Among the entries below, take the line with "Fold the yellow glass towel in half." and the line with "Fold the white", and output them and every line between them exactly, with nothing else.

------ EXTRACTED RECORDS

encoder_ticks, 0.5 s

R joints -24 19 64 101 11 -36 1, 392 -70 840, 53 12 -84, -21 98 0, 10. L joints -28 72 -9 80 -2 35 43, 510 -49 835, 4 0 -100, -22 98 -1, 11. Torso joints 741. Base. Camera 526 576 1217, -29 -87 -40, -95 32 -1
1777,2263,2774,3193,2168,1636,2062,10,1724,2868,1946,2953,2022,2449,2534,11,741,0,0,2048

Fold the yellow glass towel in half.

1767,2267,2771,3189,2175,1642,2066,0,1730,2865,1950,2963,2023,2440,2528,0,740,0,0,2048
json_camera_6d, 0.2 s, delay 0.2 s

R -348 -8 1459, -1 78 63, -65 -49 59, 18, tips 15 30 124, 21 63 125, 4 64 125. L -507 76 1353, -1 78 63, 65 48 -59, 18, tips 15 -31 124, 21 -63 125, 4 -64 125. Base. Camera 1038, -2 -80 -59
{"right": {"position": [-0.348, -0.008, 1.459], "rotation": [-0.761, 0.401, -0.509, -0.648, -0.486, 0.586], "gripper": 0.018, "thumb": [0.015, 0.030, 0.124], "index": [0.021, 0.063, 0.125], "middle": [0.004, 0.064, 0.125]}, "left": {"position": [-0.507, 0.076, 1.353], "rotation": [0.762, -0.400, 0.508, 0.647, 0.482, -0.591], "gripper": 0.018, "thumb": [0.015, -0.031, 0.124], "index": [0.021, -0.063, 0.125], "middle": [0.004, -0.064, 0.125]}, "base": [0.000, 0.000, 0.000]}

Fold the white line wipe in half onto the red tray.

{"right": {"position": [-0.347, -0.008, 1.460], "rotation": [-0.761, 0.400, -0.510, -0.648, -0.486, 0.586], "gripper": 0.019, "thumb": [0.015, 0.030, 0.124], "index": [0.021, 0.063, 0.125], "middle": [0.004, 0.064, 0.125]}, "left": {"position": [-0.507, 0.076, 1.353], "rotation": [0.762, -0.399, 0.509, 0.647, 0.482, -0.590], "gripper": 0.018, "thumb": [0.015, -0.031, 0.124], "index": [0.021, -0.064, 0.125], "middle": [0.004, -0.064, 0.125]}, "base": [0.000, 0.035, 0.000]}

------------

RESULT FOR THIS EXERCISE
Fold the yellow glass towel in half.

1767,2267,2771,3189,2175,1642,2066,0,1730,2865,1950,2963,2023,2440,2528,0,740,0,0,2048
json_camera_6d, 0.2 s, delay 0.2 s

R -348 -8 1459, -1 78 63, -65 -49 59, 18, tips 15 30 124, 21 63 125, 4 64 125. L -507 76 1353, -1 78 63, 65 48 -59, 18, tips 15 -31 124, 21 -63 125, 4 -64 125. Base. Camera 1038, -2 -80 -59
{"right": {"position": [-0.348, -0.008, 1.459], "rotation": [-0.761, 0.401, -0.509, -0.648, -0.486, 0.586], "gripper": 0.018, "thumb": [0.015, 0.030, 0.124], "index": [0.021, 0.063, 0.125], "middle": [0.004, 0.064, 0.125]}, "left": {"position": [-0.507, 0.076, 1.353], "rotation": [0.762, -0.400, 0.508, 0.647, 0.482, -0.591], "gripper": 0.018, "thumb": [0.015, -0.031, 0.124], "index": [0.021, -0.063, 0.125], "middle": [0.004, -0.064, 0.125]}, "base": [0.000, 0.000, 0.000]}

Fold the white line wipe in half onto the red tray.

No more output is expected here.